I was born with a cleft tongue, and though I received early treatment, it left me a recalcitrant lisp and a slightly vibratory stutter. When I made my shift from writing to broadcasting, I had to work intensively with a very expensive speech therapist. I really couldn’t be where I am right now without the patient dedication of Dr. Charna Bluma Breindel. 

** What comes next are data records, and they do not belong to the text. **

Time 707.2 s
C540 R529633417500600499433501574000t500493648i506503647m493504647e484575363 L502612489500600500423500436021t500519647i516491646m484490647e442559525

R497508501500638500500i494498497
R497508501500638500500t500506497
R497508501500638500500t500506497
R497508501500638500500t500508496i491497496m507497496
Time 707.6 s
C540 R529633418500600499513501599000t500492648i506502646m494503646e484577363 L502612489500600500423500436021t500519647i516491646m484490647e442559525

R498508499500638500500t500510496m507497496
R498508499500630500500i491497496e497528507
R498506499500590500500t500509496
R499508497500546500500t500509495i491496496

Appreciate you sharing that. What should we know about Timmy Black Presents: The Lives of Contemporary Artists?
Timmy Black Presents: The Lives of Contemporary Artists is, as I said earlier, the preeminent arts podcast of Los Angeles. I say this with great humility. Apparently, my short concise vignettes have struck a sufficiently dissonant chord within the art world. I think this has something to do with the conventional, non-combative, feel-good, empowering, zen-inflected, vapid politesse that defines the southern Californian zeitgeist. My work is unique because of its unabashed honesty. Another reason for my popularity is my sense of humor. The vicars of the L.A. arts ecosystem are completely void of irony. As for the artists themselves, they are so conditioned to see their role as subservient to the curator. /gallerist/collector bolshevik that they live in fear of offending. Any misstep outside the academy of permitted mischief could cost someone a career. 

Obviously, this leaves a tremendous performative vacuum. 

Enter Tobiah Sisel Schwartz!!! 

Is there a quality that you most attribute to your success?
Like the parricidal child pleading for mercy on the grounds of his condition as an orphan, I have the gift of shameless temerity.